In the past couple months and the past six years, the FANG stocks have ruled the market. In fact, the bottom 495 stocks have barely had any returns in the past few years. Friday was a continuation of the trend, except extreme. NYSE advance decline was -526. 

In the afternoon, there was a point where the Nasdaq 100 was up 1.25% and 75% of the stocks in it were down. S&P 500 closed up 0.77% and the Nasdaq closed up 1.49%.

The Dow was only up 0.44% even though its biggest member, Apple (AAPL), was up 10.47%. Apple is 11% of the index. Its stock is splitting into 4, which means its weighting in the Dow will fall because it is price weighted. The Dow looks extremely outdated, as Apple and Microsoft (MSFT) are the only exciting tech stocks in it. 

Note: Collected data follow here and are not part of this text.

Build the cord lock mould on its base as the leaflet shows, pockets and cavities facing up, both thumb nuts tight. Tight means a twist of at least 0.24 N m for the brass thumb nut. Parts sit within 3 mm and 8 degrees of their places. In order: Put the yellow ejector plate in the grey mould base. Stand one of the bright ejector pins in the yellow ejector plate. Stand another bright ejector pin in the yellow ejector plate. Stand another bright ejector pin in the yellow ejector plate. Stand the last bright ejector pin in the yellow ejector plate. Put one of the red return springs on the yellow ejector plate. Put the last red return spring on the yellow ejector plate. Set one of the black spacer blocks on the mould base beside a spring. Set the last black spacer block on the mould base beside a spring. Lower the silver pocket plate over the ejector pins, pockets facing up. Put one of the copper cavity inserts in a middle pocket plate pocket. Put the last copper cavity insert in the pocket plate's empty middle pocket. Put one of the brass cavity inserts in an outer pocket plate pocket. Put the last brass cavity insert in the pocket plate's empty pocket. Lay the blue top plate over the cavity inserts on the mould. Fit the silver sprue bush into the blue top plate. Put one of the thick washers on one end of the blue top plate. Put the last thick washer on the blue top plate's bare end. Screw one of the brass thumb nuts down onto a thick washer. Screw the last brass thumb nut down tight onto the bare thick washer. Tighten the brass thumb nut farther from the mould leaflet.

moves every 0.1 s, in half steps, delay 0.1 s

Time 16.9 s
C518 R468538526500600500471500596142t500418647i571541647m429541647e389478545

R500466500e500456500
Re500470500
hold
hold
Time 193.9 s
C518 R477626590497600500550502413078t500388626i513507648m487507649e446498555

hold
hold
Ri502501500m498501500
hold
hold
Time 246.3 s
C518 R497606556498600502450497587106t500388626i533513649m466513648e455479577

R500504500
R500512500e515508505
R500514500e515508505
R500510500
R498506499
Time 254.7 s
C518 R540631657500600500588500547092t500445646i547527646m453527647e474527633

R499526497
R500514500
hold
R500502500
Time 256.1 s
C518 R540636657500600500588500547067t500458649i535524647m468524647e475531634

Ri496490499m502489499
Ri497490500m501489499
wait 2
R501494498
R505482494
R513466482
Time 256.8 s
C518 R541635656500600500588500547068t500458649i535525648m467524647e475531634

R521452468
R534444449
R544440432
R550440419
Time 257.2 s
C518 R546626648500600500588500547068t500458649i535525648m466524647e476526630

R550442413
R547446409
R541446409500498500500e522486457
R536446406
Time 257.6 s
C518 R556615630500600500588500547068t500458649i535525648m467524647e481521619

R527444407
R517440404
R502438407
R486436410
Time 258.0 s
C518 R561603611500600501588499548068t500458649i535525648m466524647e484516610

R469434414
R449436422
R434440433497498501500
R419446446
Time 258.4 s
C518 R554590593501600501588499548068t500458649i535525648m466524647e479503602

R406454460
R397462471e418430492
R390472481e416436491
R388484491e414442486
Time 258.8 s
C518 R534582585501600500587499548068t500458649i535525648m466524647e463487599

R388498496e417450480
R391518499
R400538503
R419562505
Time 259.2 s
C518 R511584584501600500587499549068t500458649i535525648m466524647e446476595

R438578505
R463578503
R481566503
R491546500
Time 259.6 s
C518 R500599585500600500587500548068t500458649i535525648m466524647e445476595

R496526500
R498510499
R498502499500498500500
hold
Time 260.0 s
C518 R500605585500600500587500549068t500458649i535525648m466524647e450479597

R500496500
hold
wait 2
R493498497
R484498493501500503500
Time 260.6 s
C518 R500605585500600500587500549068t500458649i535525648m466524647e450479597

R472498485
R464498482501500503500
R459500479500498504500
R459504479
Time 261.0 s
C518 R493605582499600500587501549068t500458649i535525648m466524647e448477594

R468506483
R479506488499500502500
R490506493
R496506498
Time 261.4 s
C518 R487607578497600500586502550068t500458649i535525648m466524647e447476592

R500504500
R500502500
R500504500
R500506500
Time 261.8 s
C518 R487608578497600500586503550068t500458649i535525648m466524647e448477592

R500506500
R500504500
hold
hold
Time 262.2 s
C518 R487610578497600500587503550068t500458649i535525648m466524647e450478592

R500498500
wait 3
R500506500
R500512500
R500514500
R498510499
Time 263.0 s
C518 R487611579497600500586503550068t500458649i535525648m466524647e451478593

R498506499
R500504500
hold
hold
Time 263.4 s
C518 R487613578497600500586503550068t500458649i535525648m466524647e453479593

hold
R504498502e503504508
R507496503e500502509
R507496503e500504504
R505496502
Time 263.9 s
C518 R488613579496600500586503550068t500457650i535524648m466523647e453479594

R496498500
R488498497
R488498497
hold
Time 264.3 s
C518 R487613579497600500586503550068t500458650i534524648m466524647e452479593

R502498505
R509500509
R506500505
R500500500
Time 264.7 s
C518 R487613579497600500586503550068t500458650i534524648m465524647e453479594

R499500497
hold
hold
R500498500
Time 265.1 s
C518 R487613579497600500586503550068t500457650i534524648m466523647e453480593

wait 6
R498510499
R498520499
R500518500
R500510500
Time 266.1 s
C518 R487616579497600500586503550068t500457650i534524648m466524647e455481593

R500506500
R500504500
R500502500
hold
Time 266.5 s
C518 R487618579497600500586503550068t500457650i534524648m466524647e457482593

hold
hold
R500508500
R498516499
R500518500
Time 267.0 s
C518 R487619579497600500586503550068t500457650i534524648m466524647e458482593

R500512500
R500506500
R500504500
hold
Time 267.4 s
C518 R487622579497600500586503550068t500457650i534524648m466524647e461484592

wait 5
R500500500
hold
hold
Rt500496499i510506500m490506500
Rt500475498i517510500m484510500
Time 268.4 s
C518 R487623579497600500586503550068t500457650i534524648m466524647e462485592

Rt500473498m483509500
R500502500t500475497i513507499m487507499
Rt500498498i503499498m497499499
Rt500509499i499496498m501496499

If Intel (INTC), Cisco (CSCO), and IBM (IBM) were taken out of the Dow in favor of Amazon (AMZN), Alphabet (GOOGL), and Facebook (FB), the Dow would explode. On the other hand, such an action might symbolize a top. If one had to guess, you could say IBM is the most likely to leave, with Alphabet being the most likely to replace it.  

It was a bad day for most stocks even though the big indexes did well. Russell 2000 fell 0.98% and the small cap value index fell 1.11%. Most stocks rallied in the last hour of the day, potentially because some managers wanted to show they were long at the end of the month. 

It’s possible they thought there would be a stimulus at the end of the week. In that situation, you’d expect small cap value to do well, but managers don’t want to show they own those stocks.

Sentiment Is Euphoric

CNN fear and greed index rose 3 points to 65, which is greed. That’s the least of our worries. NAAIM exposure index fell just 0.44 to 97.44, which means it has been in the high 90's for two weeks and above 90 for three weeks. That’s a very bad sign. In the past year, this has never happened. That’s pretty impressive, because 2019 was a fabulous year for stocks. 

We can predict the NAAIM index won’t be above 90 in the next reading. There doesn’t necessarily need to be a large decline to get it there. The market would probably need to fall a couple percentage points this upcoming week. And the longer it stays above 90, the more likely a large correction is coming. You already know these firms are crowding into the big tech names. Their long exposure isn’t in cyclical manufacturers.

As you can see from the chart above, the 40 day average of the put to call ratio is the lowest since 2000, right after the tech bubble burst. To be clear, this ratio was lower in 1997, which was three years before the bubble burst. If one were to guess, we are 70% to 80% through this bubble, but it can end at any moment. It’s difficult to time these moves because it’s basically a bet on how insane things will get.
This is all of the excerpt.